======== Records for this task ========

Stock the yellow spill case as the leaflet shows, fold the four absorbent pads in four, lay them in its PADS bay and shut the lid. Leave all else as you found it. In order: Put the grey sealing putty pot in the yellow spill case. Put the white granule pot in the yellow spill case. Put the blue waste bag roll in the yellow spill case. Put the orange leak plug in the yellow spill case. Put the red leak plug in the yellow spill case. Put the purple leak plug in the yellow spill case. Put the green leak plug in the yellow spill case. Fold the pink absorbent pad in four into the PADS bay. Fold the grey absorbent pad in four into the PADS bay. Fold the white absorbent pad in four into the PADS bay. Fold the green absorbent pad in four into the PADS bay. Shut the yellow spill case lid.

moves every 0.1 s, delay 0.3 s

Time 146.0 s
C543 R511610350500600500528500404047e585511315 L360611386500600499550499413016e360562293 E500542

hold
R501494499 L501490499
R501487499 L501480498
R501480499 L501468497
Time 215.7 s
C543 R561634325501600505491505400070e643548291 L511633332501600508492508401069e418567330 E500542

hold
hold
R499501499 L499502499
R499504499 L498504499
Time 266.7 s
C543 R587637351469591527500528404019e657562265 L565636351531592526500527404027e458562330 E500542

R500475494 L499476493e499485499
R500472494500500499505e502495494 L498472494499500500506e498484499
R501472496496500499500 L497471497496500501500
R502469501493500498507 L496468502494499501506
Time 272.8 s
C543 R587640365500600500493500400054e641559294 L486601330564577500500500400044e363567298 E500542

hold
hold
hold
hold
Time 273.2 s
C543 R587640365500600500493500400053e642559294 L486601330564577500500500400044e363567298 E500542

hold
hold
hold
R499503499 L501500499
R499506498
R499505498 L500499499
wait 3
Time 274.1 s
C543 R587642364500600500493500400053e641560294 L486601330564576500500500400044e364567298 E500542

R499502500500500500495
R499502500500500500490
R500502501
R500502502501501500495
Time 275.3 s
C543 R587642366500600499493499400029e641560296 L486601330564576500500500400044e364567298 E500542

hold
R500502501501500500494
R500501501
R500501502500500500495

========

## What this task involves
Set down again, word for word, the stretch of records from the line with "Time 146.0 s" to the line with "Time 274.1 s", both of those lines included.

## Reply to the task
Time 146.0 s
C543 R511610350500600500528500404047e585511315 L360611386500600499550499413016e360562293 E500542

hold
R501494499 L501490499
R501487499 L501480498
R501480499 L501468497
Time 215.7 s
C543 R561634325501600505491505400070e643548291 L511633332501600508492508401069e418567330 E500542

hold
hold
R499501499 L499502499
R499504499 L498504499
Time 266.7 s
C543 R587637351469591527500528404019e657562265 L565636351531592526500527404027e458562330 E500542

R500475494 L499476493e499485499
R500472494500500499505e502495494 L498472494499500500506e498484499
R501472496496500499500 L497471497496500501500
R502469501493500498507 L496468502494499501506
Time 272.8 s
C543 R587640365500600500493500400054e641559294 L486601330564577500500500400044e363567298 E500542

hold
hold
hold
hold
Time 273.2 s
C543 R587640365500600500493500400053e642559294 L486601330564577500500500400044e363567298 E500542

hold
hold
hold
R499503499 L501500499
R499506498
R499505498 L500499499
wait 3
Time 274.1 s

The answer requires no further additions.